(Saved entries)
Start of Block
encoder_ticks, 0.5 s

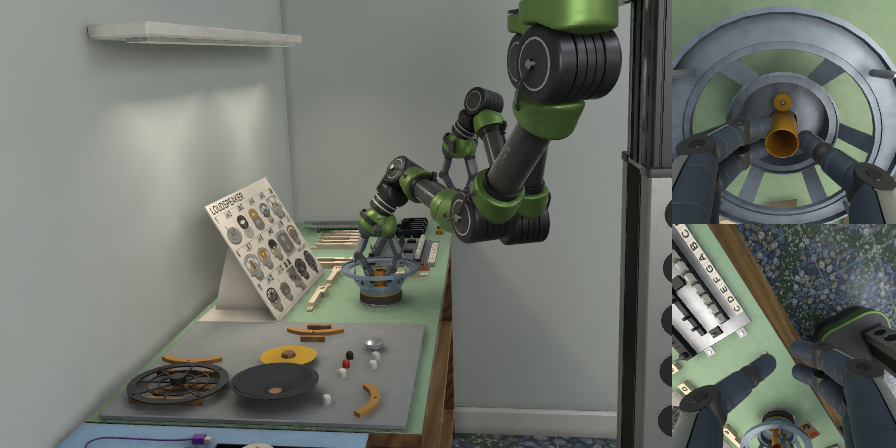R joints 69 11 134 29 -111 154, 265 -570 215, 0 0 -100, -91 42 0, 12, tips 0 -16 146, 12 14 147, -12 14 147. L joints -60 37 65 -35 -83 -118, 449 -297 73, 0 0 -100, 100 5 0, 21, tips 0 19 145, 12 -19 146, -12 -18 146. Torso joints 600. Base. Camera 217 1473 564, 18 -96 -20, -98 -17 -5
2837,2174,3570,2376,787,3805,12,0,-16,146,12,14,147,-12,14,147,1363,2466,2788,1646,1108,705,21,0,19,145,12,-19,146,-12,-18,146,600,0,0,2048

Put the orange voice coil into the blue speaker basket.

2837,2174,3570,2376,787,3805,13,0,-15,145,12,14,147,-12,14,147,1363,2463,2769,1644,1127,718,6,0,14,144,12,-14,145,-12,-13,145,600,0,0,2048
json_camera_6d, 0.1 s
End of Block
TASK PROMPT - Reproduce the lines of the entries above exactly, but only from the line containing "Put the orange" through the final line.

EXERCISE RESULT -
Put the orange voice coil into the blue speaker basket.

2837,2174,3570,2376,787,3805,13,0,-15,145,12,14,147,-12,14,147,1363,2463,2769,1644,1127,718,6,0,14,144,12,-14,145,-12,-13,145,600,0,0,2048
json_camera_6d, 0.1 s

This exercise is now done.